World’s Happiest Country Is Revealed By New Poll

A new poll has revealed that the world’s happiest country is Switzerland. It must be all of those cuckoo clocks and chocolate that has made them so gleeful.

The poll was conducted by the Sustainable Development Solutions Network (SDSN), an initiative that has been endorsed and supported by the United Nations, and this is the third year that the scheme has been run.

In order to collect the data, the World Happiness Report analysed and examined 158 countries. The United Nations hope that this data will ultimately influence government policy surrounding nation’s inhabitants.

Switzerland came out on top of the list, while they were then closely followed by the likes of Iceland, Denmark, Norway, and Canada. However on the compete opposite end of the spectrum, Togo was voted to be the World’s least happy country, while the citizens of Burundi, Syria, Benin and Rwanada are far from ecstatic too.

The release date of this data is for from coincidental too as the survey was provided to the general public on the eve of the presidential elections in Togo, a country that has been run by members of the same family for 48 years.

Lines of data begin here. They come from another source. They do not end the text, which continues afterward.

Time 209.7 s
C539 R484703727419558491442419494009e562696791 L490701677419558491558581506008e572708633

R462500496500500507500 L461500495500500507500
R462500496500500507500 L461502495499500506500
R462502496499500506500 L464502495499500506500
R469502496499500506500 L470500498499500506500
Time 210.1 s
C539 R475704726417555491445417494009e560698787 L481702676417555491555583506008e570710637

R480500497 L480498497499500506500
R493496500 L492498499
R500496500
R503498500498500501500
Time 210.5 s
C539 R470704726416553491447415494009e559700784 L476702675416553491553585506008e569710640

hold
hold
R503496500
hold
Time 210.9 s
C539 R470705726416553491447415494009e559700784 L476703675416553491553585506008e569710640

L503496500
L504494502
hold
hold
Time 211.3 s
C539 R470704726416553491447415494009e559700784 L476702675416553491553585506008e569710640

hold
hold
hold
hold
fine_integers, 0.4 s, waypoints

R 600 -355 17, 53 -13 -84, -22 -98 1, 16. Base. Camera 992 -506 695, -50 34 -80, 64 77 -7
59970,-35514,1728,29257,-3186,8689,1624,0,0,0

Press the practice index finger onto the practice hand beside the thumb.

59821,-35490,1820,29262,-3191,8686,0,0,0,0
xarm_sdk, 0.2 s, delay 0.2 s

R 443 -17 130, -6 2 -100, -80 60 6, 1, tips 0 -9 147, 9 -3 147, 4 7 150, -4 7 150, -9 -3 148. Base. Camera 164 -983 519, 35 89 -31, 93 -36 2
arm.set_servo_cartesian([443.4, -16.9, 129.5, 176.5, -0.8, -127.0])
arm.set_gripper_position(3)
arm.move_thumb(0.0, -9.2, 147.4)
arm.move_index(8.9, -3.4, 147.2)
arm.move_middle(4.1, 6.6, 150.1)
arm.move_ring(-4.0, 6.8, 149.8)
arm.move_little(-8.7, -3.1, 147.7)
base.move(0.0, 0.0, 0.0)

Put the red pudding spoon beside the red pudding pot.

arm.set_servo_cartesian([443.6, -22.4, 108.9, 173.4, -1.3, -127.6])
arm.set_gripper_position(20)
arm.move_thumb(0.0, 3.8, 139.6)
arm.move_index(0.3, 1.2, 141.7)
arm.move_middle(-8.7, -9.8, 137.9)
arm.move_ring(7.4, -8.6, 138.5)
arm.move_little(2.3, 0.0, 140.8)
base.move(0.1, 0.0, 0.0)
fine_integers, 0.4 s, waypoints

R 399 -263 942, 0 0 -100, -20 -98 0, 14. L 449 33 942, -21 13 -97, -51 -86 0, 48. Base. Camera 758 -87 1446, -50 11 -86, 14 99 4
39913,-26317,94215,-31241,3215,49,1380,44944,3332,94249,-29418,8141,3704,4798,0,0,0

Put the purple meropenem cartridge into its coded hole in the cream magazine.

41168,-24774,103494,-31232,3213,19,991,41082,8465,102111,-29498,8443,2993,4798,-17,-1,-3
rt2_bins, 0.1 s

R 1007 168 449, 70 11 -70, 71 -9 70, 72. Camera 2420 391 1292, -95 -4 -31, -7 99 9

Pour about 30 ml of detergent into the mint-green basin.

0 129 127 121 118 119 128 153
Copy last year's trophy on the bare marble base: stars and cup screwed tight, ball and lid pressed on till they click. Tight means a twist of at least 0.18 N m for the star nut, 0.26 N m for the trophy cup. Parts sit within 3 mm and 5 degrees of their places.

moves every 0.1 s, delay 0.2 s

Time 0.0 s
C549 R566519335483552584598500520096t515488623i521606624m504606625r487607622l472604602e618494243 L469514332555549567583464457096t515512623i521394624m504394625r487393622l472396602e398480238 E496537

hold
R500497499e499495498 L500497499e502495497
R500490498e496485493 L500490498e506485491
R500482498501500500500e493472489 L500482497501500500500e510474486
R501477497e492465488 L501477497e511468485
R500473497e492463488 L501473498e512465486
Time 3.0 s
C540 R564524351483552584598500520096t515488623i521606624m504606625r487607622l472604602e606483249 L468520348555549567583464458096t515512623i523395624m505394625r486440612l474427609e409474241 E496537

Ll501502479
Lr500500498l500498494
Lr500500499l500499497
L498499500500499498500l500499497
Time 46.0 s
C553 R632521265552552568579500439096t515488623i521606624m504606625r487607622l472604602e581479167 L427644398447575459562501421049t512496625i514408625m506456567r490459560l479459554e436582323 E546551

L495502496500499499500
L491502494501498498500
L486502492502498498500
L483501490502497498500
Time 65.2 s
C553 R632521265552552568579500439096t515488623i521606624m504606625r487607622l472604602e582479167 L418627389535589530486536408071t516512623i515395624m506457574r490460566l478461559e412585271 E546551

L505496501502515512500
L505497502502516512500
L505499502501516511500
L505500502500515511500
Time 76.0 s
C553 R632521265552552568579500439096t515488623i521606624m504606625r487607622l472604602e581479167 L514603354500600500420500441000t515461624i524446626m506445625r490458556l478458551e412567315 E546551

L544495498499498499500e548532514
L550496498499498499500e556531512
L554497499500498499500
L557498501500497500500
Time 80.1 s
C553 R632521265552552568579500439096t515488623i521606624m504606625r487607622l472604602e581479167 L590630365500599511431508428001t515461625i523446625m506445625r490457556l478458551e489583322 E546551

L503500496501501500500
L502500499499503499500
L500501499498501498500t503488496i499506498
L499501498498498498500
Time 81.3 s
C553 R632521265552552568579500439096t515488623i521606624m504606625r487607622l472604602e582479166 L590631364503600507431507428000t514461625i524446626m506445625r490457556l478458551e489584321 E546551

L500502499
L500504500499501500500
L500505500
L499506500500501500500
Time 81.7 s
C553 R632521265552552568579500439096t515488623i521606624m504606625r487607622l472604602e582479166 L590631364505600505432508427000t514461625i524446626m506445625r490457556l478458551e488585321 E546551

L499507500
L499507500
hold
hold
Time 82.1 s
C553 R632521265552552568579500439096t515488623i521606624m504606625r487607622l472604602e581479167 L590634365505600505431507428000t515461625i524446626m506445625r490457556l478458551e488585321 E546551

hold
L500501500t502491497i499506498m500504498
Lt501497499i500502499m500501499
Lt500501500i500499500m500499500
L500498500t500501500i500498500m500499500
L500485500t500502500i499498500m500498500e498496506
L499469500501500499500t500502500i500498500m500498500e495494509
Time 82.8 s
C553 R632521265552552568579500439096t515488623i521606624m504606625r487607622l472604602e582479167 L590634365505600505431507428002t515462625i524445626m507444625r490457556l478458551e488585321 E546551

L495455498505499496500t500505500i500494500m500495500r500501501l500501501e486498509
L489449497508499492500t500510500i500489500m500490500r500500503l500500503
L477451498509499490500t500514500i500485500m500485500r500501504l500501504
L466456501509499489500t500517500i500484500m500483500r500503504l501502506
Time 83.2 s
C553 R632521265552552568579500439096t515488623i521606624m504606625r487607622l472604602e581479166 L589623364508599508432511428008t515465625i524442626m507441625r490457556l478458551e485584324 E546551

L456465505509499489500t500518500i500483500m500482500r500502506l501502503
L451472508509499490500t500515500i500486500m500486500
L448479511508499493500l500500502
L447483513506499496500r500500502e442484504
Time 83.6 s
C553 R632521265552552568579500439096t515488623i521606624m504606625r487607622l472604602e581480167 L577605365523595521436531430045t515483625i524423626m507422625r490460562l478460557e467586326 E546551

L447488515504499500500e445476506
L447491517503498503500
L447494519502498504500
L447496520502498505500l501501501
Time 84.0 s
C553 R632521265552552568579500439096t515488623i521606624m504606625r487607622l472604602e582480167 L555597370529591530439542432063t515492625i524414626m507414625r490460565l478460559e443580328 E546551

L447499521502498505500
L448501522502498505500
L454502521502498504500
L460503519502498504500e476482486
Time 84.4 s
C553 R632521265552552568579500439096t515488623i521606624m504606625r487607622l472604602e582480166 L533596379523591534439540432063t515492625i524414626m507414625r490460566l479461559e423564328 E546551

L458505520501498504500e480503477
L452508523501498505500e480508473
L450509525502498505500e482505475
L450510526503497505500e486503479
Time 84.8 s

SDSN, which was originally launched in 2012, is made up of government officials, individuals from academia, and the private sector. They amalgamate their table of content from data that they’ve collected from the Gallup World Poll. They then take into consideration a number of other topics, such as healthy life expectancy, living conditions, and corruption in the countries.

According to the BBC, the report explained:

“Increasing happiness is considered a proper measure of social progress and goal of public policy. A rapidly increasing number of national and local government are using data and research in their search for policies that could enable people to have better lives.”

Switzerland usurped last year’s winners Denmark to top spot on the poll, and and in the process rose there from third.

Meanwhile, while speaking to CNN, Jeffrey Sachs, who is the SDSN’s director and one of Columbia University’s economics professors, explained that there isn’t a “single key to happiness.”

“All of these countries do well in several ways. Being rich? That’s good, but it’s only a modest part of the story. Trusting society, having a government that ranks on low in corruption, a society where people are generous and volunteering, all of these are important for happiness.”

The U.N. General Assembly declared World Happiness Day as March 20 in 2012.

Meanwhile, the United States Of America came in 15th, just behind Mexico, Austria, Costa Rica, and Israel.